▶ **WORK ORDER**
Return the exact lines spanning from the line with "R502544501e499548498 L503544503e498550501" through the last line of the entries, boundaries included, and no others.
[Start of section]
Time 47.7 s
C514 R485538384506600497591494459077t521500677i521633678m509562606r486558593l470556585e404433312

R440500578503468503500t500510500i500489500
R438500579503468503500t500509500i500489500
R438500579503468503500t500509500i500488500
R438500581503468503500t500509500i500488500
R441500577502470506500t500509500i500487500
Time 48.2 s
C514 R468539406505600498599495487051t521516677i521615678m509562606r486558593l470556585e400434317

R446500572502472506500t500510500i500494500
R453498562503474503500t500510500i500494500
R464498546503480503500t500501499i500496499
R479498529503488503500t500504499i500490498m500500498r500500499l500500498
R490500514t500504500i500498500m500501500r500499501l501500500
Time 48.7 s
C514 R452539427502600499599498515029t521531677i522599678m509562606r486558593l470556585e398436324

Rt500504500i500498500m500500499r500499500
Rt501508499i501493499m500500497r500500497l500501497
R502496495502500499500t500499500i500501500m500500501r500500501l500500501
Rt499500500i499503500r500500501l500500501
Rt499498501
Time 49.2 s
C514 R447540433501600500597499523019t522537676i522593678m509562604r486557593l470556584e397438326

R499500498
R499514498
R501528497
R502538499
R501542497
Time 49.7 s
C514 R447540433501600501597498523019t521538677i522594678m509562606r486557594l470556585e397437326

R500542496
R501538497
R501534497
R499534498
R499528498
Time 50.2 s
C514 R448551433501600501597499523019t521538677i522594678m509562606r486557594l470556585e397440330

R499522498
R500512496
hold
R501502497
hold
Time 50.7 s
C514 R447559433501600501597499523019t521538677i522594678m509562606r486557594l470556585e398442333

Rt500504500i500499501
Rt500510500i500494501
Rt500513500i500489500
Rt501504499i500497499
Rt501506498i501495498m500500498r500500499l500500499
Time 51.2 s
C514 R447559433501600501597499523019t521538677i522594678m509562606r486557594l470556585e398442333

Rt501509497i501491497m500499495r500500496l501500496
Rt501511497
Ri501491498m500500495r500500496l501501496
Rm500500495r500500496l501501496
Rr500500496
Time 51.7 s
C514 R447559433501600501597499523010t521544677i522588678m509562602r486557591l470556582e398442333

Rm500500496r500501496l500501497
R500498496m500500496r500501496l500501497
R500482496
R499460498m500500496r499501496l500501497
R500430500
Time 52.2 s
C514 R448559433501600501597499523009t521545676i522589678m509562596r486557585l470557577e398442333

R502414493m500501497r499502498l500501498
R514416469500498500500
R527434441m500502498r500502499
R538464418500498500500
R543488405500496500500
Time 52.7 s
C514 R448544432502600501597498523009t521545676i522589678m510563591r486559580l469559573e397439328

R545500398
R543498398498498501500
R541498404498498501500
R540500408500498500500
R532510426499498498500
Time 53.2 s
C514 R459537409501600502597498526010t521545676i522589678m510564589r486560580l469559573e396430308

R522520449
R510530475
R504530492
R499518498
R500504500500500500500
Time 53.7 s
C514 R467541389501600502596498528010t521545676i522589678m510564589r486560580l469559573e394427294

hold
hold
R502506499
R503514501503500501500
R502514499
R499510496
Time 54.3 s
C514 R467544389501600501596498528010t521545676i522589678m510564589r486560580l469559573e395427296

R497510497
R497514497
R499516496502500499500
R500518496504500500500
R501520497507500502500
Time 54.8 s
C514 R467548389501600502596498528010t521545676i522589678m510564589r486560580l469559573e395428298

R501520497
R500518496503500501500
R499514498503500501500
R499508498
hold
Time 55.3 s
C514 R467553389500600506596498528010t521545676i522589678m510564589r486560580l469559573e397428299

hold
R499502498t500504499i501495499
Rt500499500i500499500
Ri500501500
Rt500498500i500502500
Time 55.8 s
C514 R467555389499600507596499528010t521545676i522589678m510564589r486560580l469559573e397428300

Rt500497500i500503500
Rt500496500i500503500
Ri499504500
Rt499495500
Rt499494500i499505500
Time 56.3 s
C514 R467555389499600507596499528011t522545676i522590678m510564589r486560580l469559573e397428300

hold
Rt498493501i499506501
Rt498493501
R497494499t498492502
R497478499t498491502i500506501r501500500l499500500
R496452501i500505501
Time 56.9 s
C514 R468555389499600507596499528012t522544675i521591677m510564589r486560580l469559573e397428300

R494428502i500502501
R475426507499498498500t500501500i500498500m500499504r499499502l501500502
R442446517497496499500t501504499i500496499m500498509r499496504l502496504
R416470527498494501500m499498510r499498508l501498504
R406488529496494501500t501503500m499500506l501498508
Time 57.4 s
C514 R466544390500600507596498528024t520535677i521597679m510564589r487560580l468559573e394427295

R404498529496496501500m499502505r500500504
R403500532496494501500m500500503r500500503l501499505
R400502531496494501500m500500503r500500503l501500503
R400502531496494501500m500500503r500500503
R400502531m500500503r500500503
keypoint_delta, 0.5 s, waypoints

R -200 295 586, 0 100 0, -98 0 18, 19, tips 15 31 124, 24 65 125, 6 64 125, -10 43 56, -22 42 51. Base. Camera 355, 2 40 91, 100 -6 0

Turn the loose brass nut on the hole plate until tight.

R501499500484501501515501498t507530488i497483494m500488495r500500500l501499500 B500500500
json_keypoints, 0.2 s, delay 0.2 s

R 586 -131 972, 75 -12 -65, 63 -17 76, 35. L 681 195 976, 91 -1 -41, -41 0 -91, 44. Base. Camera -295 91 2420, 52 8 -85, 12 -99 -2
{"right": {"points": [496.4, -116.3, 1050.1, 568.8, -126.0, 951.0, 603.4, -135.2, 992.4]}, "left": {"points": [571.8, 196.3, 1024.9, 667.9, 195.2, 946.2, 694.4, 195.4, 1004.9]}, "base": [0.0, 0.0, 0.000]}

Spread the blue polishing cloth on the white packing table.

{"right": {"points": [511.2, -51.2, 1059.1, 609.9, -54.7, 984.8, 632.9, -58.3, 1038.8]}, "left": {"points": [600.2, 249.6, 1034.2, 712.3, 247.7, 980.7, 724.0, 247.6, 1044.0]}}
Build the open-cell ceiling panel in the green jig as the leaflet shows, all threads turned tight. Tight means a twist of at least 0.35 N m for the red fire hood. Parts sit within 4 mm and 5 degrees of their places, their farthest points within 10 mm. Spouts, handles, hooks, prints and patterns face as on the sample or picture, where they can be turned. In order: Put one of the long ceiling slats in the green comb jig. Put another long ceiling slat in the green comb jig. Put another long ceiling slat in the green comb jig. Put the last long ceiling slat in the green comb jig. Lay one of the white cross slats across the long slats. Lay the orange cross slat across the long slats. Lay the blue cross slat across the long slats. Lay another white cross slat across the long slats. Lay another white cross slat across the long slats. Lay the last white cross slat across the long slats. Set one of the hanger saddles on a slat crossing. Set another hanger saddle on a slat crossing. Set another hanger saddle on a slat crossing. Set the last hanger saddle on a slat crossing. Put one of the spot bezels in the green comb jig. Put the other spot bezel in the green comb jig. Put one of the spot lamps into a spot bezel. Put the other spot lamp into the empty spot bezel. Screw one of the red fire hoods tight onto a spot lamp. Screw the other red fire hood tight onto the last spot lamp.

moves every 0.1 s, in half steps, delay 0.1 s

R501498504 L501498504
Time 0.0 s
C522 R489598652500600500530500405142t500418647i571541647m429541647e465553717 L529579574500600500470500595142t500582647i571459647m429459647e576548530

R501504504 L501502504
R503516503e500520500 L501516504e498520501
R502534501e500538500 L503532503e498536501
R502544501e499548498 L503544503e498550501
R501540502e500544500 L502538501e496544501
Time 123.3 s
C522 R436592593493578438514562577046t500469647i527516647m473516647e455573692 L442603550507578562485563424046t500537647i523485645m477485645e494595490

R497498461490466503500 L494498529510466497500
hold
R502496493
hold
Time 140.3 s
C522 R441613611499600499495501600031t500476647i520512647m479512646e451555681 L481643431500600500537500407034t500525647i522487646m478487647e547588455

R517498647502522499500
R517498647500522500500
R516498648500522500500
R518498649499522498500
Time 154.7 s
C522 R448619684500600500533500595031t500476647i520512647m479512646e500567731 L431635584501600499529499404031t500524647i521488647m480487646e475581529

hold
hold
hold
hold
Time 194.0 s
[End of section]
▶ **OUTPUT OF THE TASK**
R502544501e499548498 L503544503e498550501
R501540502e500544500 L502538501e496544501
Time 123.3 s
C522 R436592593493578438514562577046t500469647i527516647m473516647e455573692 L442603550507578562485563424046t500537647i523485645m477485645e494595490

R497498461490466503500 L494498529510466497500
hold
R502496493
hold
Time 140.3 s
C522 R441613611499600499495501600031t500476647i520512647m479512646e451555681 L481643431500600500537500407034t500525647i522487646m478487647e547588455

R517498647502522499500
R517498647500522500500
R516498648500522500500
R518498649499522498500
Time 154.7 s
C522 R448619684500600500533500595031t500476647i520512647m479512646e500567731 L431635584501600499529499404031t500524647i521488647m480487646e475581529

hold
hold
hold
hold
Time 194.0 s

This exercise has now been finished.